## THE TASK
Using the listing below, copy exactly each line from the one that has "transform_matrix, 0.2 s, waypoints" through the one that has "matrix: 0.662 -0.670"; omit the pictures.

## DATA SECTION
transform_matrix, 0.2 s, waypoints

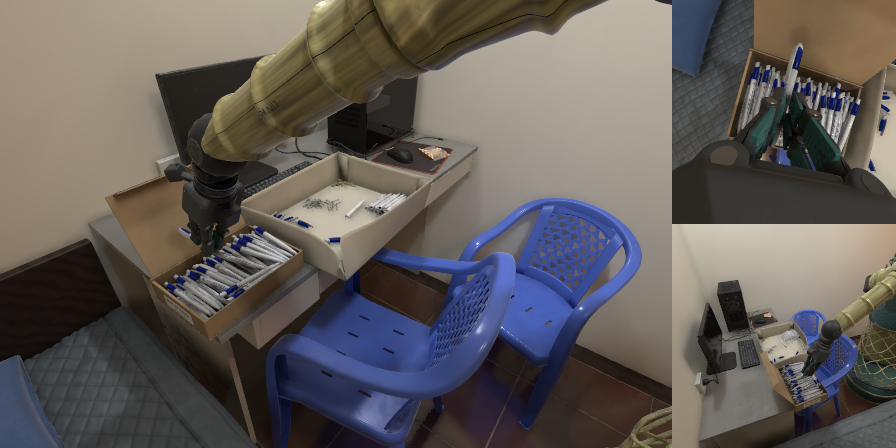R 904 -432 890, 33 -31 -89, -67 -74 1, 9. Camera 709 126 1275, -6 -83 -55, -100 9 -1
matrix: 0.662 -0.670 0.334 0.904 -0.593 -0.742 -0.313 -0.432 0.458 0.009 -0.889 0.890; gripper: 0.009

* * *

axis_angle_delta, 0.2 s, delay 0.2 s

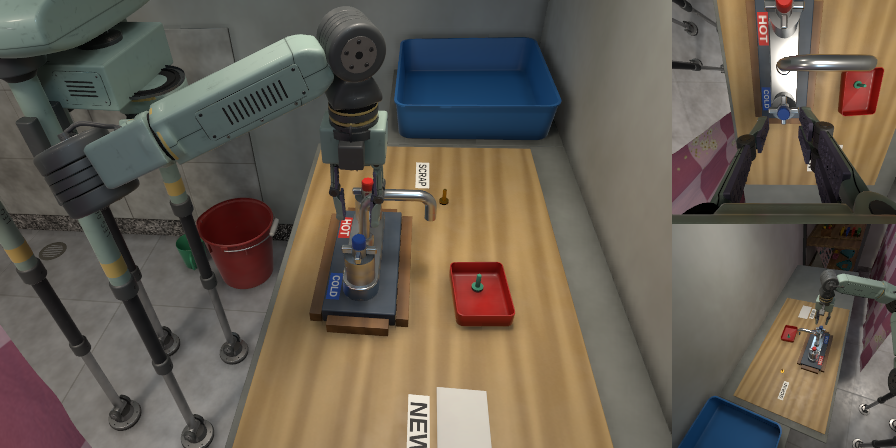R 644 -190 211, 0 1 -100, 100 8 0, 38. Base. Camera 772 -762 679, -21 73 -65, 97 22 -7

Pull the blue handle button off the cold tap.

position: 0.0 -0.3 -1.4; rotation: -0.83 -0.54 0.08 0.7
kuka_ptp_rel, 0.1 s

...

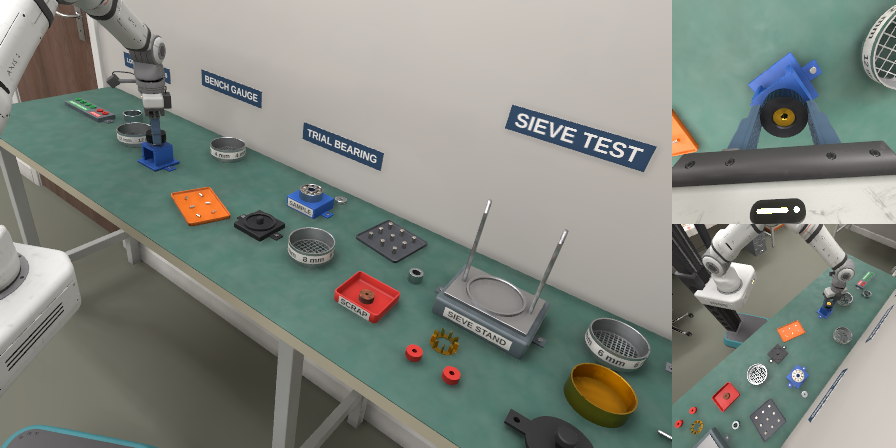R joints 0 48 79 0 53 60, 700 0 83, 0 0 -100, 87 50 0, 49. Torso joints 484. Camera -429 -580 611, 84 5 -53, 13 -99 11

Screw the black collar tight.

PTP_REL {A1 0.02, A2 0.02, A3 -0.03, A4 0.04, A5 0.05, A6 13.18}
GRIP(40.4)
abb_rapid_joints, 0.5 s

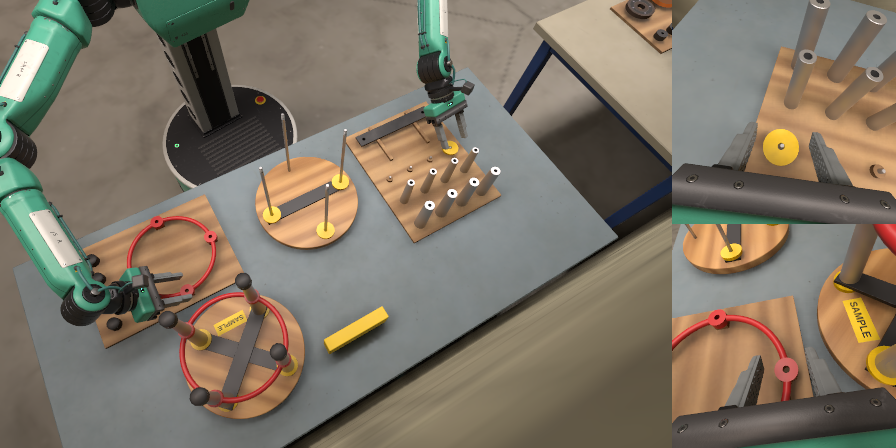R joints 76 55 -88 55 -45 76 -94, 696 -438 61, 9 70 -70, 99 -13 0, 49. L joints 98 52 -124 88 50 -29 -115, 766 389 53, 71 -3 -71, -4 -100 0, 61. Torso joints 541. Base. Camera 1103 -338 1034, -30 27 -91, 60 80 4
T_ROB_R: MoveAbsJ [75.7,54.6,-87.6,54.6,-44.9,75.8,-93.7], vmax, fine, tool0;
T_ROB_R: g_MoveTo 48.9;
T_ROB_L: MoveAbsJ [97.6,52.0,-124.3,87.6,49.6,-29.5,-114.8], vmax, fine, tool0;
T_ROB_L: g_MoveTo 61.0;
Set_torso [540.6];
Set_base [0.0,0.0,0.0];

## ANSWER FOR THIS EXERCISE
transform_matrix, 0.2 s, waypoints

R 904 -432 890, 33 -31 -89, -67 -74 1, 9. Camera 709 126 1275, -6 -83 -55, -100 9 -1
matrix: 0.662 -0.670 0.334 0.904 -0.593 -0.742 -0.313 -0.432 0.458 0.009 -0.889 0.890; gripper: 0.009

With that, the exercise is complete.